However, sometimes ClearScan cannot recognize the image of a character and leaves it as a bitmapped image.
So, to correct you'd have to get into a word processor.
re: Q4 - Goes back to Q3.
Here are some useful video tutorials:
http://acrobatusers.com/tutorials/clearscan-vs-imagetext-ocr
A listing of others: http://acrobatusers.com/tutorials/filter/search&keywords=scanning%20ocr&tut_type=Video&cha nnel=tutorials/
At Adobe TV:
http://acrobatusers.com/tutorials/filter/search&keywords=scanning%20ocr&tut_type=Video&cha nnel=tutorials/
Be well...

OCR and hidden text in PDF scans of historic documents

I need to edit the hidden text behind a scanned PDF image of a document. The image must remain as an “exact” copy of the original scanned document.
I used Acrobat Pro (versions 7 and 9) to make PDF images of old typed documents from the 1940’s. When I open those images and run OCR in version 9, then examine the hidden (invisible) text layer behind the image, there are errors. For example, the word “book” has been picked-up by the OCR as the word “look.” I need to change the “l” to a “b” in order to make the PDF accurate when it is searched at a later date.
I have checked many user forums. Most people imply that hidden text can be viewed, but NOT edited in Acrobat Pro 7 and 9. (Hidden text can be viewed in Version 9 by selecting “Document” “Examine Document” and then clicking on the “+” symbol next to “Hidden Text,” then clicking “Show preview.”) Some say to use Adobe Capture 3.0 to edit hidden text.
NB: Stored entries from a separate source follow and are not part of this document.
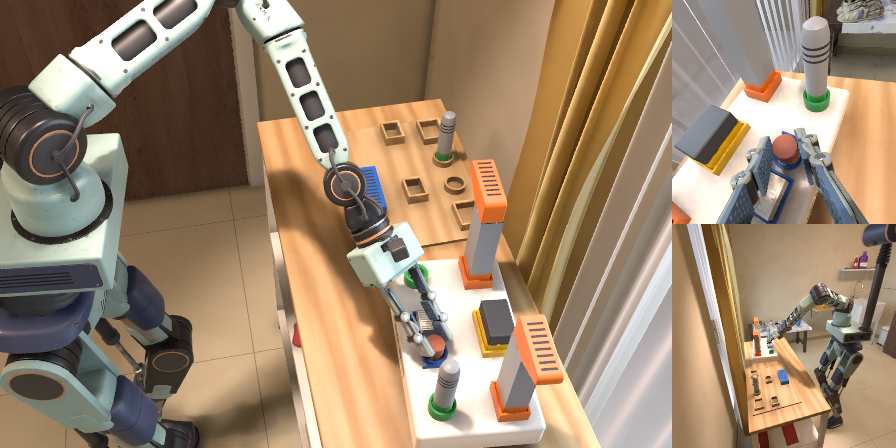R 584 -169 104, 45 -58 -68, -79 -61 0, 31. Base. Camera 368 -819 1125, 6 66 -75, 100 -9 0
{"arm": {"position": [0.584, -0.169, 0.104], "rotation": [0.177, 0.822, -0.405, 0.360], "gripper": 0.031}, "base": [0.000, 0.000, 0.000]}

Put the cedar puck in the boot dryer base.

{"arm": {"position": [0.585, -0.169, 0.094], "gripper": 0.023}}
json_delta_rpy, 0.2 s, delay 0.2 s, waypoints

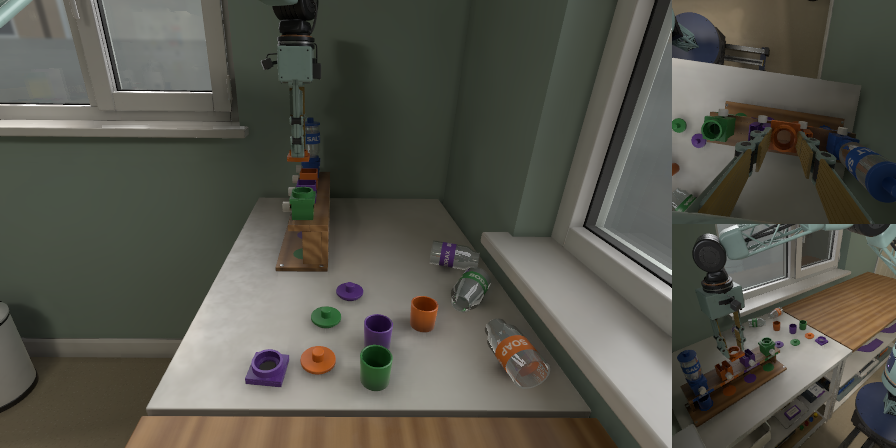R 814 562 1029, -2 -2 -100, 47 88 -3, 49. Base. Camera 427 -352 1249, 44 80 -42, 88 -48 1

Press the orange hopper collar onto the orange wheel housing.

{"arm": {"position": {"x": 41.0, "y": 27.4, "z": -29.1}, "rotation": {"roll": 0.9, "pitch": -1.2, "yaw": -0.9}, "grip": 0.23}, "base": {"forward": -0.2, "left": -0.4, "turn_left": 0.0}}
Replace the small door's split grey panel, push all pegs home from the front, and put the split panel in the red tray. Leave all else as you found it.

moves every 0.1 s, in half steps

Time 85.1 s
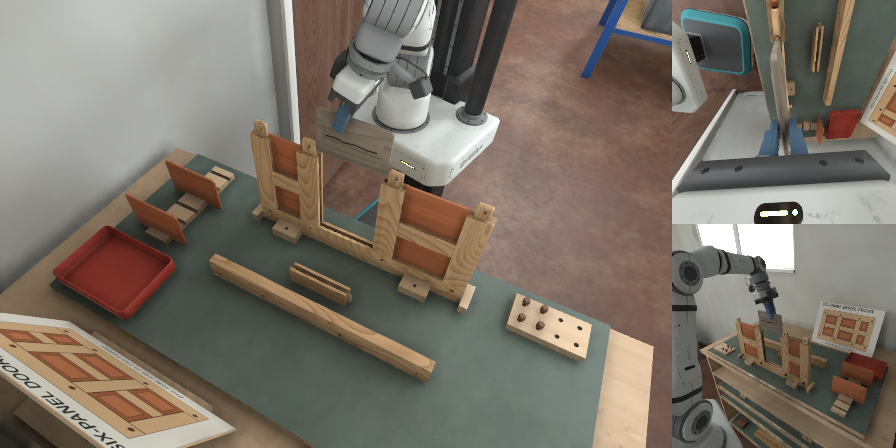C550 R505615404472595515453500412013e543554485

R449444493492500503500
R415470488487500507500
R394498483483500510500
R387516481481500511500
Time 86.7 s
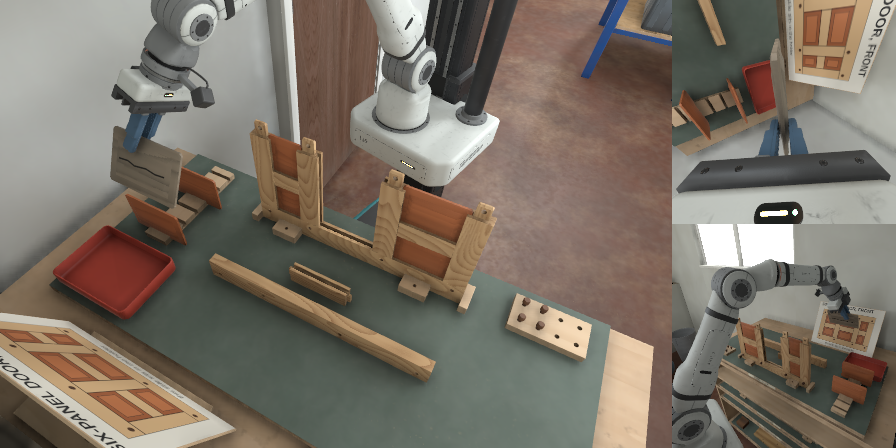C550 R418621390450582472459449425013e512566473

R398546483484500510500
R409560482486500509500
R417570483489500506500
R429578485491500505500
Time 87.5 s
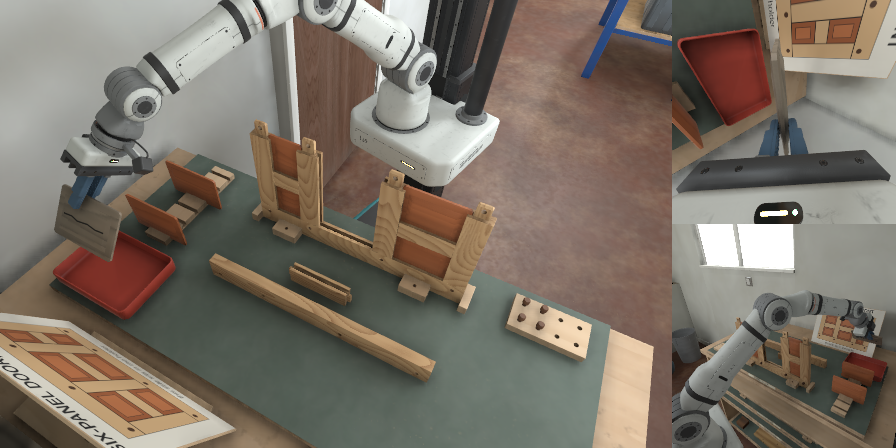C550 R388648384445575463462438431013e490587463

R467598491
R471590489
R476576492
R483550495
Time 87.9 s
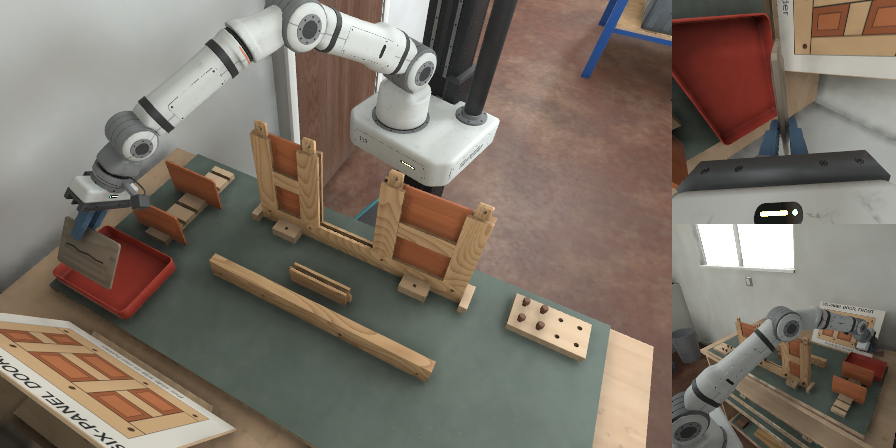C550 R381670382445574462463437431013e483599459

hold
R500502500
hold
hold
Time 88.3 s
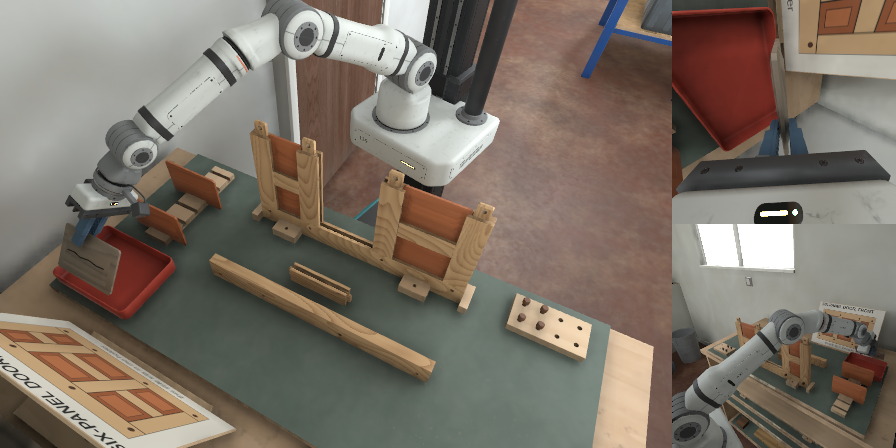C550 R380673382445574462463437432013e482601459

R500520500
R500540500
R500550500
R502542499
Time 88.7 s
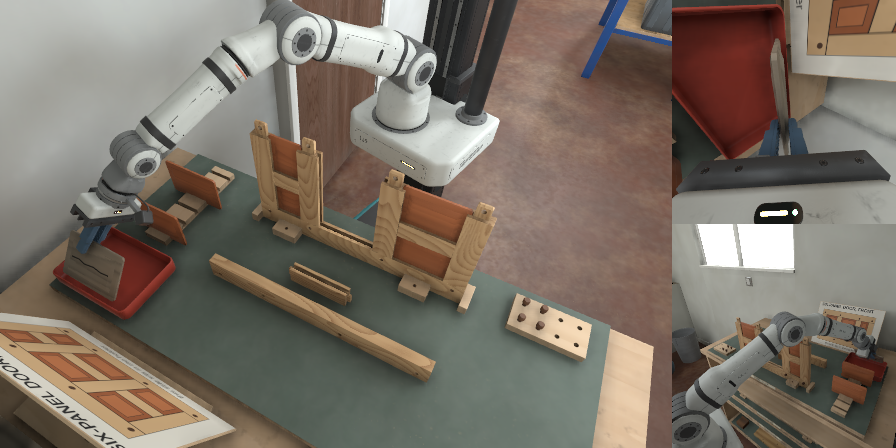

Others say to use Photoshop or Illustrator to edit hidden text (I think these folks may have been confused, because Photoshop and Illustrator would be used, logically, to edit the image ON TOP OF the hidden text). Yet another person seemed to say that a hidden text editor was added to Acrobat 8, but was taken away in Acrobat 9. (I can’t verify that because I don’t have version 8.)
The closest answer I was able to find involved using the Text Touch Up Tool on top of the image to edit hidden text behind it, but when you do that you are typing “blind.” In other words, you highlight a spot on the image (top layer) where you THINK the error MIGHT be, and you type the correction without being able to see what you are typing over. Then, you go back to the “Examine Document” procedure (described above) to see if you “hit” your mark, and if not, you redo it until you do “hit” your mark. With the number of documents and corrections that we have, that procedure would be too labor intensive and thus a budget breaker.
If we have to buy more software, my preference would be to buy a genuine Adobe product because I have experienced problems in the past switching back and forth between Adobe products and other PDF manipulation software.
Can anyone answer any of these questions:
(1) Is there a way in Acrobat versions 7, 8 or 9 to edit hidden text, and if so, how?
(2) What Adobe software (other than Acrobat) will edit hidden text behind a PDF image?
(3) Assuming no Adobe product will edit hidden text behind a PDF image, is there any non-Adobe products that will do that?
Thank you!

Hi,
Unless you use Acrobat 8 Pro's Formatted Text & Graphics" or Acrobat 9 Pro's ClearScan you will find that there is no
practicable means of editing the OCR "hidden text" in a PDF.
The TouchUp text tool (Advanced Editing toolbar) is reliant upon the selected text having an available system font to use during touchup. However, both Searchable Image and Searchable Image (Exact) OCR output is of text rendering mode 3 (invisible text) that is provided from within Acrobat and not any installed system or other application installed font.
With Searchable Image (Exact) you have the untouched image augmented by the invisible text which is provided as a user aid for search or find with Adobe Reader or Acrobat. The invisible text is not intended to support word processor like editing.
To your questions:
#1. There is no practicable way to edit invisible text (text rendering mode 3) with Acrobat (any past or current release).
#2. None.
#3. A good question. Perhaps a specialty program. Keep in mind, many products provide a promise but those those that actually deliver tend to be expensive.
Something to play with. Using Acrobat 9 Pro or Pro Extended, try the Preflight Fixup to embed hidden text.
Then try using the TouchUp Text tool. You may also want to see if you can change the font type of this newly embedded font.
(use copies of the "real" files - just in case <g>).
Be well...

Pdf text extract problem with CID font and Identity-H

Hi all,
Iam facing some big problem with text extraction from pdf file.
Currently iam using congviews pdf2xl text extraction tool.
About 95% of the text extract correcly but few charaters showing box some ? and some dotted circle mark.
Font Used:
ArialUnicodeMS(Embedded Subset)
Type:(True Type (CID)
Encoding:Identity-H
TimesNewRomanPSMT
Type:True Type
Encoding:ANSI
ActualFont:TimesNewRomanPSMT
ActualFontType:TrueType
Anyone please help me to overcome this.
Regards
Gilbert.X

I tried with acrobat pro9 export option it retrieved only alphabets and numbers all of the hindi charcaters showing just ........
By the way how can i upload the my pdf file within this forum please guide me.
Regards
Gilbert.X

I am so confused. I am thinking about buying an iPhone 4S but I want to use those card things that you can put the code in for the phone is this possible? I'm not talking about the 50$ unlimited card just the regular 20$ cards that hold mins and texts...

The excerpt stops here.